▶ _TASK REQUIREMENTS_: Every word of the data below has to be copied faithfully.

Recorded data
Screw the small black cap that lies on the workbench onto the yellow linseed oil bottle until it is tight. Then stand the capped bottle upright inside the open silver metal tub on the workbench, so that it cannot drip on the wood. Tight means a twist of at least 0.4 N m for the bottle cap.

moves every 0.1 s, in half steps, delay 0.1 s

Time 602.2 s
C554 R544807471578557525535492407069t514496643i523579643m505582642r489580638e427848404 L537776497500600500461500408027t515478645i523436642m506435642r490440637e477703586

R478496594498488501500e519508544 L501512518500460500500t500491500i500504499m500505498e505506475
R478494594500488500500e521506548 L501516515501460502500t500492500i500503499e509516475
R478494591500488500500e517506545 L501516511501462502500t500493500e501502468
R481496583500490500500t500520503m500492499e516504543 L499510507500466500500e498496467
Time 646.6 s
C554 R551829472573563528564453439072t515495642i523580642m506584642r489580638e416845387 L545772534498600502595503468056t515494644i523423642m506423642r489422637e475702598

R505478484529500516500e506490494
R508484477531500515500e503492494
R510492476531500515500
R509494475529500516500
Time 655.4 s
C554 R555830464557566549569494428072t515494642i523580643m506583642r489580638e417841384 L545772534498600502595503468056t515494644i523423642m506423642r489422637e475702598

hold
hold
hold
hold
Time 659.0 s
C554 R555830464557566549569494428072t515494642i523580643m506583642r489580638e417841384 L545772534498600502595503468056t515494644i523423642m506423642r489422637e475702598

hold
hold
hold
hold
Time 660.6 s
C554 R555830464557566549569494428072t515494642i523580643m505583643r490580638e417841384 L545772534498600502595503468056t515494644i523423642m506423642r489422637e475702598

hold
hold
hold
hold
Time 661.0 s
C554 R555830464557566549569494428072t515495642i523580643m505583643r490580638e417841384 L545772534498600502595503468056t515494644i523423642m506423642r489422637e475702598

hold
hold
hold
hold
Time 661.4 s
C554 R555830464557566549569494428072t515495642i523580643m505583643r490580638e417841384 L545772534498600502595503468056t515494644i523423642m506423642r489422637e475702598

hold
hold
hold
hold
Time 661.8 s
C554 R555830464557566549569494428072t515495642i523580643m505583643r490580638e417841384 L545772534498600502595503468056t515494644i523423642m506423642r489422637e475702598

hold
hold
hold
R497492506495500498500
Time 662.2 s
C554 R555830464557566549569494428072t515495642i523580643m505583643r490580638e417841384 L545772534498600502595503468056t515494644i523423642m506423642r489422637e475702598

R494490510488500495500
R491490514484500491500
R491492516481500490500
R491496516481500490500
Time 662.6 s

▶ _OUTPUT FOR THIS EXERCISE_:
Screw the small black cap that lies on the workbench onto the yellow linseed oil bottle until it is tight. Then stand the capped bottle upright inside the open silver metal tub on the workbench, so that it cannot drip on the wood. Tight means a twist of at least 0.4 N m for the bottle cap.

moves every 0.1 s, in half steps, delay 0.1 s

Time 602.2 s
C554 R544807471578557525535492407069t514496643i523579643m505582642r489580638e427848404 L537776497500600500461500408027t515478645i523436642m506435642r490440637e477703586

R478496594498488501500e519508544 L501512518500460500500t500491500i500504499m500505498e505506475
R478494594500488500500e521506548 L501516515501460502500t500492500i500503499e509516475
R478494591500488500500e517506545 L501516511501462502500t500493500e501502468
R481496583500490500500t500520503m500492499e516504543 L499510507500466500500e498496467
Time 646.6 s
C554 R551829472573563528564453439072t515495642i523580642m506584642r489580638e416845387 L545772534498600502595503468056t515494644i523423642m506423642r489422637e475702598

R505478484529500516500e506490494
R508484477531500515500e503492494
R510492476531500515500
R509494475529500516500
Time 655.4 s
C554 R555830464557566549569494428072t515494642i523580643m506583642r489580638e417841384 L545772534498600502595503468056t515494644i523423642m506423642r489422637e475702598

hold
hold
hold
hold
Time 659.0 s
C554 R555830464557566549569494428072t515494642i523580643m506583642r489580638e417841384 L545772534498600502595503468056t515494644i523423642m506423642r489422637e475702598

hold
hold
hold
hold
Time 660.6 s
C554 R555830464557566549569494428072t515494642i523580643m505583643r490580638e417841384 L545772534498600502595503468056t515494644i523423642m506423642r489422637e475702598

hold
hold
hold
hold
Time 661.0 s
C554 R555830464557566549569494428072t515495642i523580643m505583643r490580638e417841384 L545772534498600502595503468056t515494644i523423642m506423642r489422637e475702598

hold
hold
hold
hold
Time 661.4 s
C554 R555830464557566549569494428072t515495642i523580643m505583643r490580638e417841384 L545772534498600502595503468056t515494644i523423642m506423642r489422637e475702598

hold
hold
hold
hold
Time 661.8 s
C554 R555830464557566549569494428072t515495642i523580643m505583643r490580638e417841384 L545772534498600502595503468056t515494644i523423642m506423642r489422637e475702598

hold
hold
hold
R497492506495500498500
Time 662.2 s
C554 R555830464557566549569494428072t515495642i523580643m505583643r490580638e417841384 L545772534498600502595503468056t515494644i523423642m506423642r489422637e475702598

R494490510488500495500
R491490514484500491500
R491492516481500490500
R491496516481500490500
Time 662.6 s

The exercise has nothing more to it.